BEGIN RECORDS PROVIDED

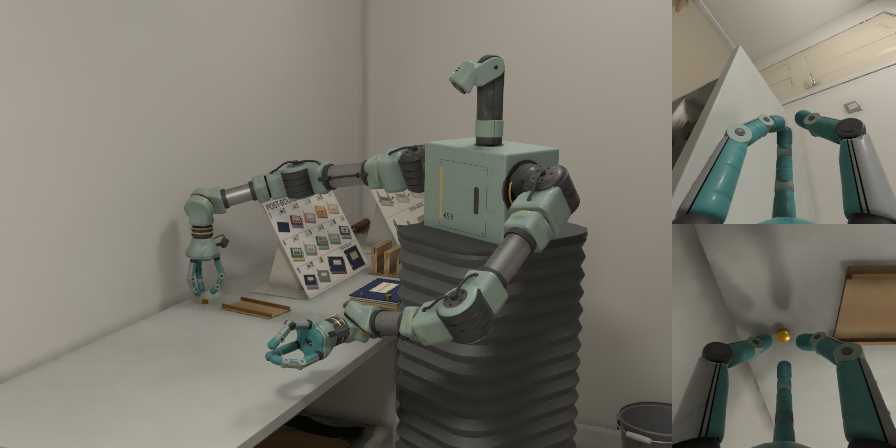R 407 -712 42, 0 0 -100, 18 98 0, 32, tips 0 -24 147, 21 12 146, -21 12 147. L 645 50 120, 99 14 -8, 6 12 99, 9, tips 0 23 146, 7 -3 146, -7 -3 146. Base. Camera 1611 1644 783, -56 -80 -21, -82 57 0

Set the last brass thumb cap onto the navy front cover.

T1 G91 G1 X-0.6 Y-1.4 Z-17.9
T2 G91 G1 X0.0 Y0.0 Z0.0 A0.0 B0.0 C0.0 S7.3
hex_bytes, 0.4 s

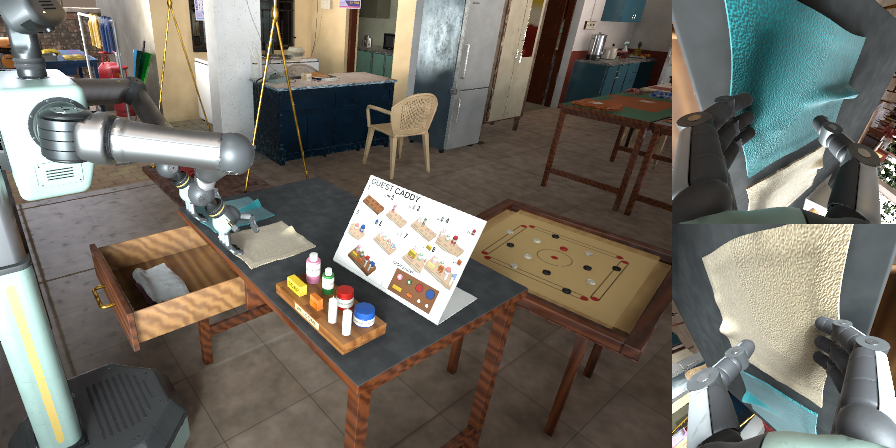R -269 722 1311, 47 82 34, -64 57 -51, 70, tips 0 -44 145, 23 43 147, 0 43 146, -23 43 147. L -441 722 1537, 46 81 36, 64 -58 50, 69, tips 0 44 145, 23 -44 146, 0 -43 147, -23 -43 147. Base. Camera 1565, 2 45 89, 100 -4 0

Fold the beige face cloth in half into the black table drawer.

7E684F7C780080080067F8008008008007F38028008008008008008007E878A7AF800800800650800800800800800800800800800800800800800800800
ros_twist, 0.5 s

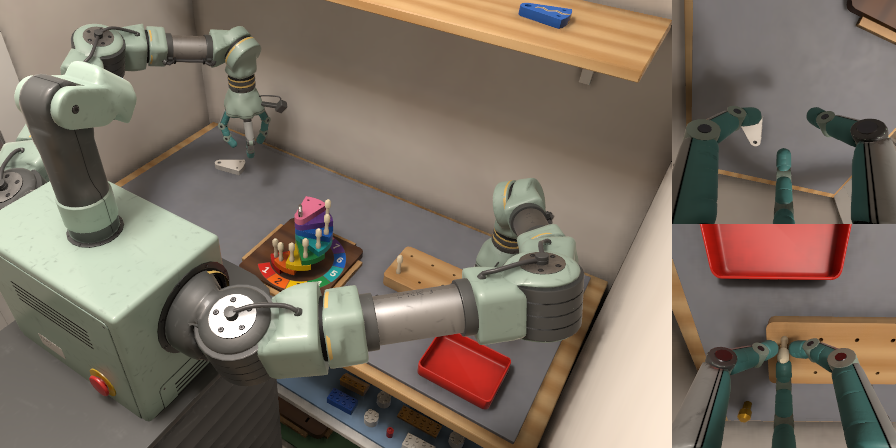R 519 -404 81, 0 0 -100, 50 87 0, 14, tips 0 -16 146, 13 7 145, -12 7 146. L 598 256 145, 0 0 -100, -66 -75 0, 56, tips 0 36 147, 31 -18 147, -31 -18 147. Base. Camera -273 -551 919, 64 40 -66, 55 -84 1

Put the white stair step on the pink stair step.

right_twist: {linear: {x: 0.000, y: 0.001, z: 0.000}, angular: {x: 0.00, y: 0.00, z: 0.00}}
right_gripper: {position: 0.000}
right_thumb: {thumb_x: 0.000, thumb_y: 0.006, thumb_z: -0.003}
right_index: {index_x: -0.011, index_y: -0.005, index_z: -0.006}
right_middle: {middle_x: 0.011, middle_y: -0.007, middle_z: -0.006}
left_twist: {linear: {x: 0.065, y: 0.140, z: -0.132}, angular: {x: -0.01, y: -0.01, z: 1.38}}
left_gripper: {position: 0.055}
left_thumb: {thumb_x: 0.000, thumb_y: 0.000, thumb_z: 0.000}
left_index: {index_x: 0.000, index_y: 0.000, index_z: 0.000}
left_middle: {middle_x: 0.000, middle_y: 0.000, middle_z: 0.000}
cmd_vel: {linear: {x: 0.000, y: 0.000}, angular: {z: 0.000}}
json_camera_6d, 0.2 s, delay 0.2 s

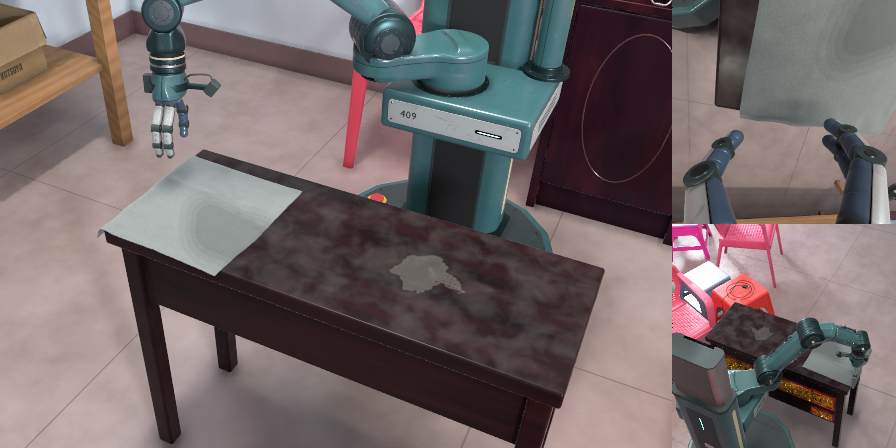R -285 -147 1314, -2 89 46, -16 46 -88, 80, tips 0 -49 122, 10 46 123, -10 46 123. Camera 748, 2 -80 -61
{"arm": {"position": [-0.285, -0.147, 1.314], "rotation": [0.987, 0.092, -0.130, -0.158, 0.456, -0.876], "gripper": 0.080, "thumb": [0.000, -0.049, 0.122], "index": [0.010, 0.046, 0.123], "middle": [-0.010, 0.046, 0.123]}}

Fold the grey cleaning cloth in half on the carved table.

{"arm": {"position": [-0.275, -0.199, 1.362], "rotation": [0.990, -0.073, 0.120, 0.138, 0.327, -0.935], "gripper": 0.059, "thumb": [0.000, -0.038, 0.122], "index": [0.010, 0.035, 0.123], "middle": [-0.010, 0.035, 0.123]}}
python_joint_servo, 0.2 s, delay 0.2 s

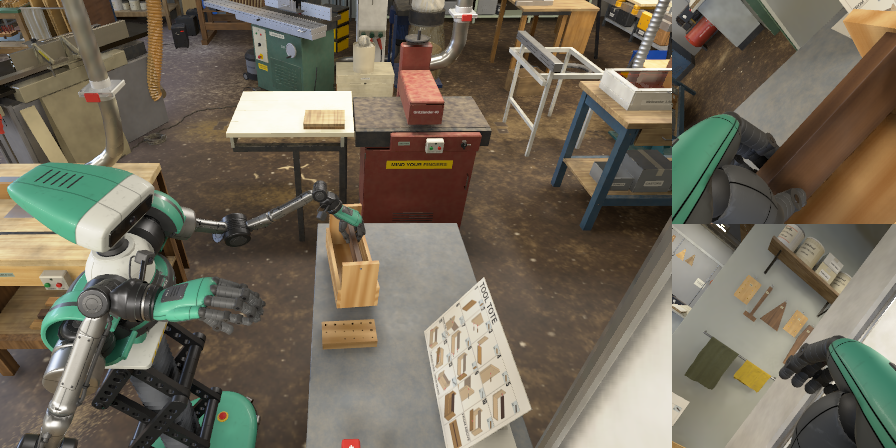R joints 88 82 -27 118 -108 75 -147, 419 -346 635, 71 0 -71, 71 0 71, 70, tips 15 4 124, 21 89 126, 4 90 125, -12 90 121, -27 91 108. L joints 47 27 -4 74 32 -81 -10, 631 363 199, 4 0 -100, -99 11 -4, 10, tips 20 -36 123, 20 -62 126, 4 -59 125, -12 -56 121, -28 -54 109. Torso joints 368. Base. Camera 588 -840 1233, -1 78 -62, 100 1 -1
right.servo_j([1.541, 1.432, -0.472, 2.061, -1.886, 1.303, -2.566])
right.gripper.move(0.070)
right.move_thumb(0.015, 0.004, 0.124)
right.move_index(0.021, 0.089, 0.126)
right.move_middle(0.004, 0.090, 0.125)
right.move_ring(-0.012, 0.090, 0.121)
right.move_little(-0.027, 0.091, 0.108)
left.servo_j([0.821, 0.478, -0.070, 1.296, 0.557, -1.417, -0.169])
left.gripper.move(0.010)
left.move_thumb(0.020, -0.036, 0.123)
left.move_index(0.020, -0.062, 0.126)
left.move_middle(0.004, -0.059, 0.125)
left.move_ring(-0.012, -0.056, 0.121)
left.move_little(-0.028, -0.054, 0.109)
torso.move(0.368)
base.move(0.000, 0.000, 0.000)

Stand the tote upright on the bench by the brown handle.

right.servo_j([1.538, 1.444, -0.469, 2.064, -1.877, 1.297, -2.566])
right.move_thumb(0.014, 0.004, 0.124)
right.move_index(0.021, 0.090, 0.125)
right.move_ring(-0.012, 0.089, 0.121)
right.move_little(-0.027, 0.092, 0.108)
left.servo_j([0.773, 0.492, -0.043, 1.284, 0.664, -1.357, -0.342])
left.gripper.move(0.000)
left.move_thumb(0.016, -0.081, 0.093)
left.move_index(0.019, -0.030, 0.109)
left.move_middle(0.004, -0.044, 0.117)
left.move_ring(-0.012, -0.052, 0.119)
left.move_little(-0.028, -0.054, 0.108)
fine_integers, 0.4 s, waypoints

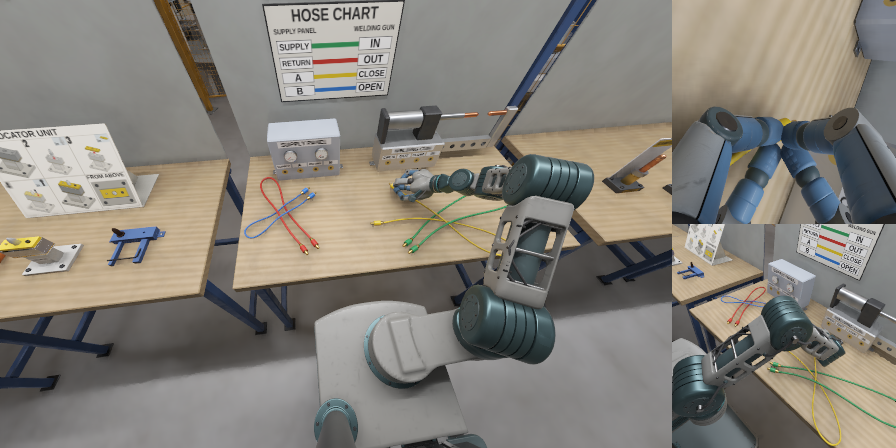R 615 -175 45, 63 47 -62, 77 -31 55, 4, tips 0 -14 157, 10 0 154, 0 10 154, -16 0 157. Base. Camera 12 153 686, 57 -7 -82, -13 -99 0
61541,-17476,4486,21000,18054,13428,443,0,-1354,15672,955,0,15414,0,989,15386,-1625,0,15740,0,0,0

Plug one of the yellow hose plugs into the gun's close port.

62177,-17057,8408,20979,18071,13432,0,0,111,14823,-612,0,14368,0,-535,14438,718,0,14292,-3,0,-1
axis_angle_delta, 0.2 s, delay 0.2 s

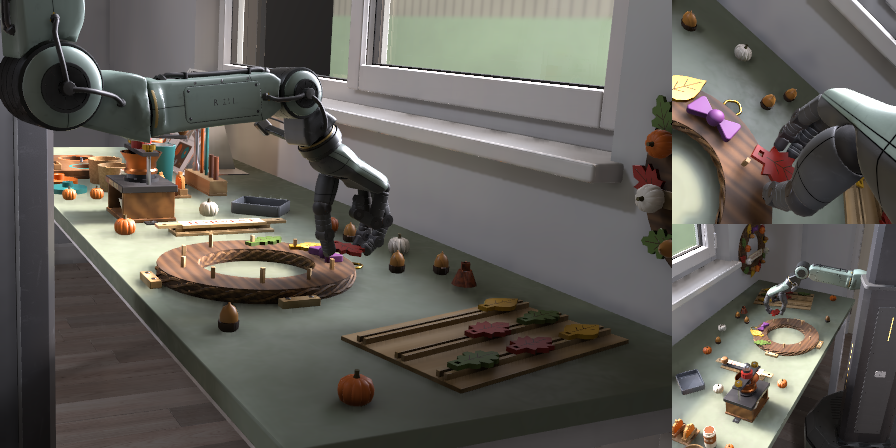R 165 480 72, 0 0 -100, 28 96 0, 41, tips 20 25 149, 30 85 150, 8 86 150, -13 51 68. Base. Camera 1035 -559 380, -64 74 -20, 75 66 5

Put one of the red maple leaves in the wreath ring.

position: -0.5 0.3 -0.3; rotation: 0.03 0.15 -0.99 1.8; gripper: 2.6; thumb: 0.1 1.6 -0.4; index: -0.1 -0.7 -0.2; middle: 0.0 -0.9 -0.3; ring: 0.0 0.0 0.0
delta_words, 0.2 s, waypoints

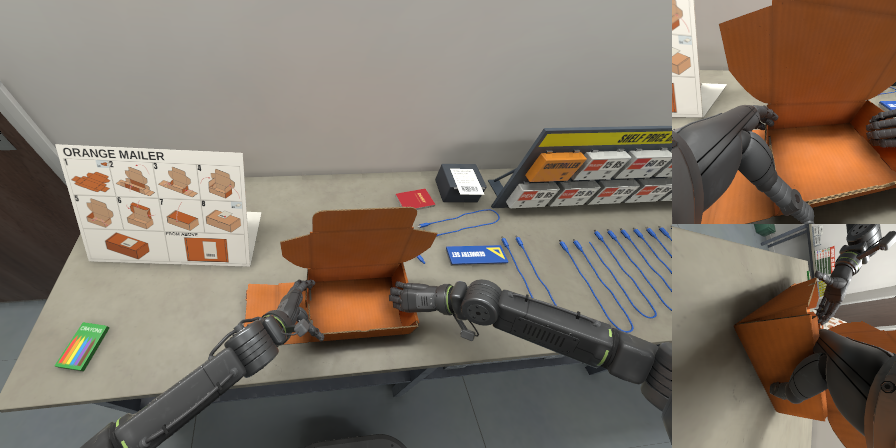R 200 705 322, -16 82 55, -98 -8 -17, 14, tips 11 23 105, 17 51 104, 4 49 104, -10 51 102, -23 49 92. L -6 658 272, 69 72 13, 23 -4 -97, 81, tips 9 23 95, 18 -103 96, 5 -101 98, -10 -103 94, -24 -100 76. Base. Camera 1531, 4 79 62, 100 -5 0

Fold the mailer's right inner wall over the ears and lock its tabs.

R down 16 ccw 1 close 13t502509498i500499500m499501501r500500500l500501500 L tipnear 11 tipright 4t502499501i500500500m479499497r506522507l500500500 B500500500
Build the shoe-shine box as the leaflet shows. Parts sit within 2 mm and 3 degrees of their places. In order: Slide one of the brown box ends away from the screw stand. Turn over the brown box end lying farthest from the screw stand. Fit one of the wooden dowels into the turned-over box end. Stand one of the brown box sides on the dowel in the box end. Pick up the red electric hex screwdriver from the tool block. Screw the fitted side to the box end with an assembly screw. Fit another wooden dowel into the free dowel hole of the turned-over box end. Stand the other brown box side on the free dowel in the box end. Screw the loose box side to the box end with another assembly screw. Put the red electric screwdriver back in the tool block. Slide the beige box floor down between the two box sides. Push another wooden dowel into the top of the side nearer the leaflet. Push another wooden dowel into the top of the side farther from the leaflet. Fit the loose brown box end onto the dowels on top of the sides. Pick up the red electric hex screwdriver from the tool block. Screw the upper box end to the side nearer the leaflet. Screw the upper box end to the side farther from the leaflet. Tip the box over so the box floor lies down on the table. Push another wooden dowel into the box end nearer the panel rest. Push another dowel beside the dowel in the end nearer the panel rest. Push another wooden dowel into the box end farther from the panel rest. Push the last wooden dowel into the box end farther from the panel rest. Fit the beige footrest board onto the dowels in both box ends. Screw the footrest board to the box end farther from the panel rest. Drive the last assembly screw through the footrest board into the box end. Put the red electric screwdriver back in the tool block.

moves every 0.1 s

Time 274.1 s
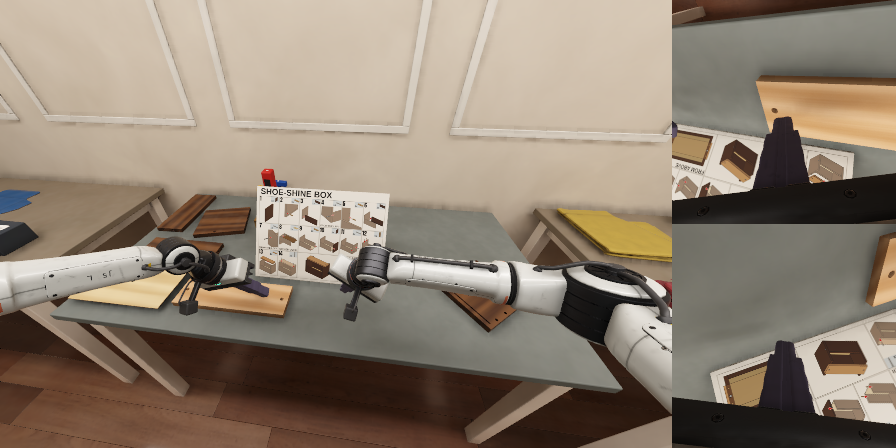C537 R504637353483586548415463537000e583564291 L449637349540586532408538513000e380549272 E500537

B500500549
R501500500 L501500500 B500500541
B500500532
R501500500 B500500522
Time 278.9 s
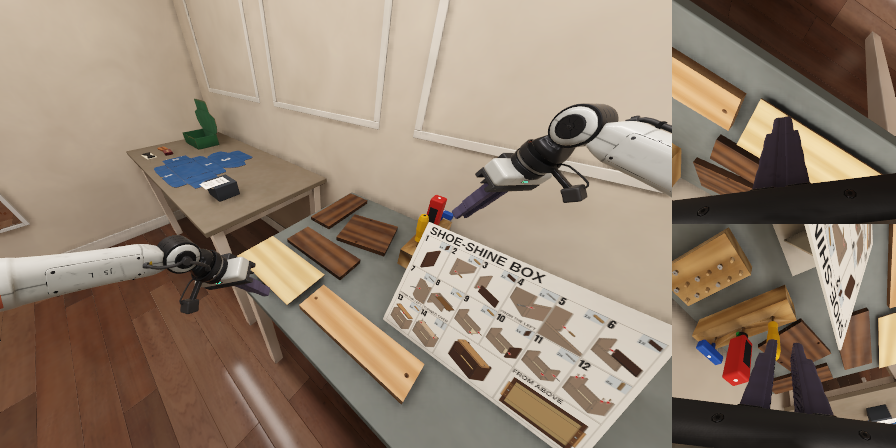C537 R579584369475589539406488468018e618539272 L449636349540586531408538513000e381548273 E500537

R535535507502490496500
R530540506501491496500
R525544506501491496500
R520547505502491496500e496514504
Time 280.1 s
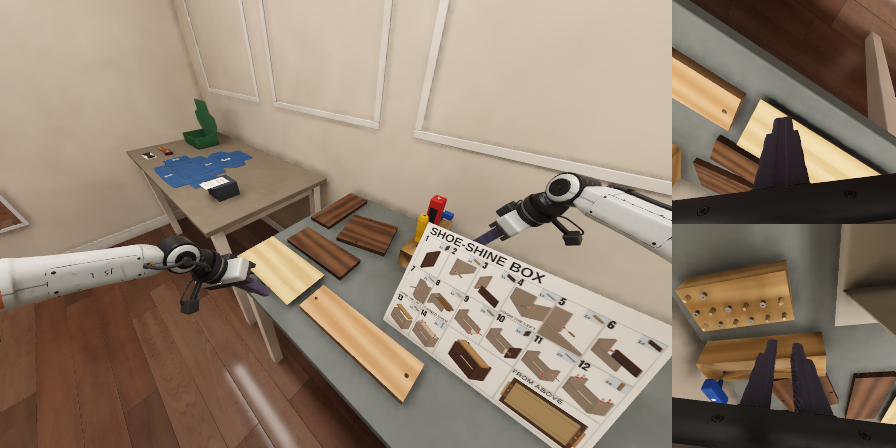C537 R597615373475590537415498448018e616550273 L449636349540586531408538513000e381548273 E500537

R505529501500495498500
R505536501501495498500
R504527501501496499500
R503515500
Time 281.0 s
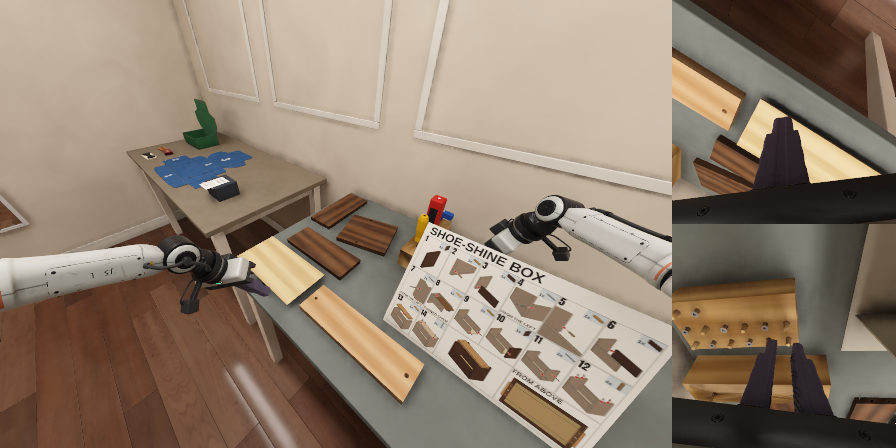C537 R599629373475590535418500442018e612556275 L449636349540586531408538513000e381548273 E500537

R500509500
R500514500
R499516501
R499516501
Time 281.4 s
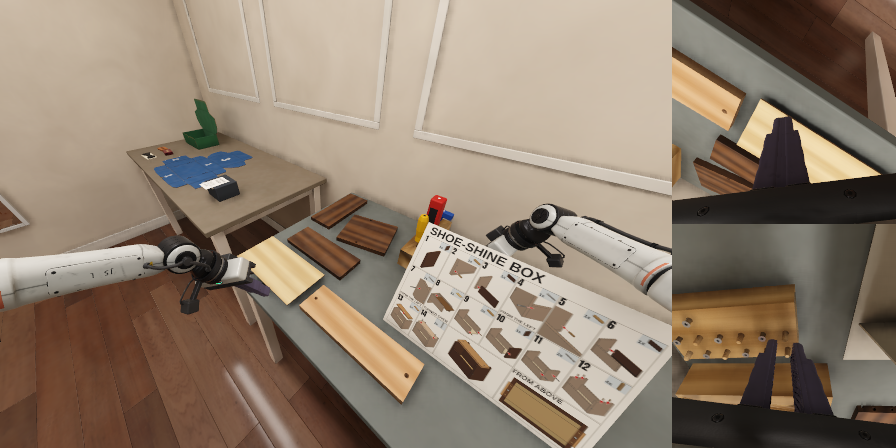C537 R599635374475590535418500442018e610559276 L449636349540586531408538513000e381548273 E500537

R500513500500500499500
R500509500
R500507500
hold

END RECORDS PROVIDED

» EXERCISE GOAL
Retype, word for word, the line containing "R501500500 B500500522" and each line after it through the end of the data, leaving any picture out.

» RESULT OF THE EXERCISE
R501500500 B500500522
Time 278.9 s
C537 R579584369475589539406488468018e618539272 L449636349540586531408538513000e381548273 E500537

R535535507502490496500
R530540506501491496500
R525544506501491496500
R520547505502491496500e496514504
Time 280.1 s
C537 R597615373475590537415498448018e616550273 L449636349540586531408538513000e381548273 E500537

R505529501500495498500
R505536501501495498500
R504527501501496499500
R503515500
Time 281.0 s
C537 R599629373475590535418500442018e612556275 L449636349540586531408538513000e381548273 E500537

R500509500
R500514500
R499516501
R499516501
Time 281.4 s
C537 R599635374475590535418500442018e610559276 L449636349540586531408538513000e381548273 E500537

R500513500500500499500
R500509500
R500507500
hold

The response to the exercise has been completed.